As to the Referee’s findings that respondent neglected seven client matters, the evidence presented establishes respondent’s liability under DR 6-101 (a) (3) (22 NYCRR 1200.30 [a] [3]) . Although respondent did not completely abandon her law practice without notifying clients, conduct which would warrant a lengthier suspension (see Matter of Kuhnreich, 21 AD3d 1 [2005] [two-year suspension]), respondent’s neglect of asylum matters over a span of four years and involving seven different clients certainly qualifies as a “pattern of neglect” (Matter of Cofino, 211 AD2d 298, 309 [1995] [neglect of eight legal matters over a three-year period considered a pattern of misconduct warranting a one-year suspension]).

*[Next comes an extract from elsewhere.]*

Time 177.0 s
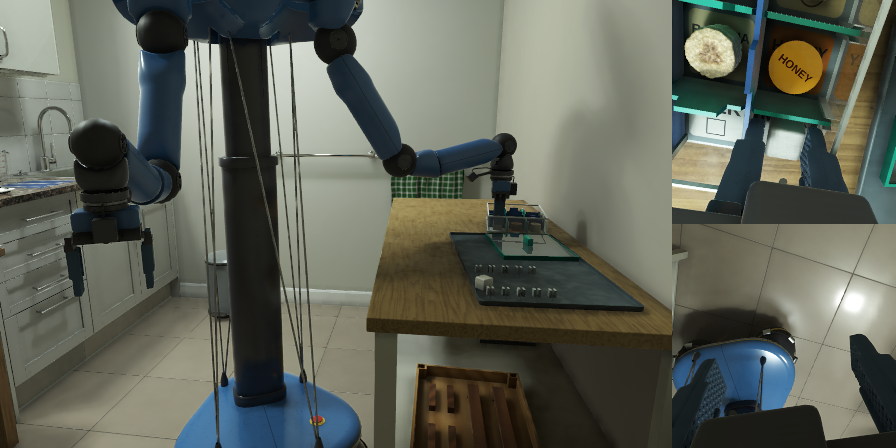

Furthermore, the evidence supported the Referee’s finding that respondent committed additional misconduct prejudicial to the administration of justice, in violation of DR 1-102 (a) (5) (22 NYCRR 1200.3 [a] [5]), because she inexcusably failed to timely answer two clients’ complaints and did not provide the Committee with client files she claimed she would supply. This conduct may be attributed to respondent’s failure to properly maintain access to client files after closing her office since there is no indication that she intentionally hindered the Committee’s investigation. However, particularly in view of the fact that respondent also reneged on her promise to the Referee that she would produce important documents, including the letter she allegedly wrote to her clients about closing her office, respondent’s nonchalance with respect to the disciplinary proceedings cannot be disregarded.

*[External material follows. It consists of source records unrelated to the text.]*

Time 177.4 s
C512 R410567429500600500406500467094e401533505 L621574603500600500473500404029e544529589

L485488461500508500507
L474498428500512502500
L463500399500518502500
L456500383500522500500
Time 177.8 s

We find that respondent’s conduct merits a six-month suspension from the practice of law. Respondent’s neglect of her asylum clients cannot be attributed to any physical or psychological infirmity, she did not fully cooperate with Committee’s investiga*58tion and there are facts present, including her delinquency in registering with OCA, indicating that a six-month period of suspension is warranted (compare Matter of Salomon, 78 AD3d 115 [2010] [finding public censure warranted for respondent who neglected asylum matters in light of respondent’s reputation in the legal community, his high rate of success, his client’s satisfaction with his services, his cooperation with disciplinary proceedings and his claim that he had made restitution to the affected clients]).

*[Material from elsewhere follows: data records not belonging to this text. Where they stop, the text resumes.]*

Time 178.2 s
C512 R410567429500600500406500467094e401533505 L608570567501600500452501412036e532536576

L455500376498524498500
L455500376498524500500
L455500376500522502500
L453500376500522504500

Accordingly, the Committee’s petition should be granted to the extent of confirming the Hearing Panel’s findings of fact and conclusions of law, as modified herein, and respondent should be suspended from the practice of law for a period of six months.

Gonzalez, EJ., Saxe, Catterson, Acosta and ManzanetDaniels, JJ., concur.

Respondent suspended as an attorney and counselor-at-law in the State of New York for a period of six months, effective the date hereof.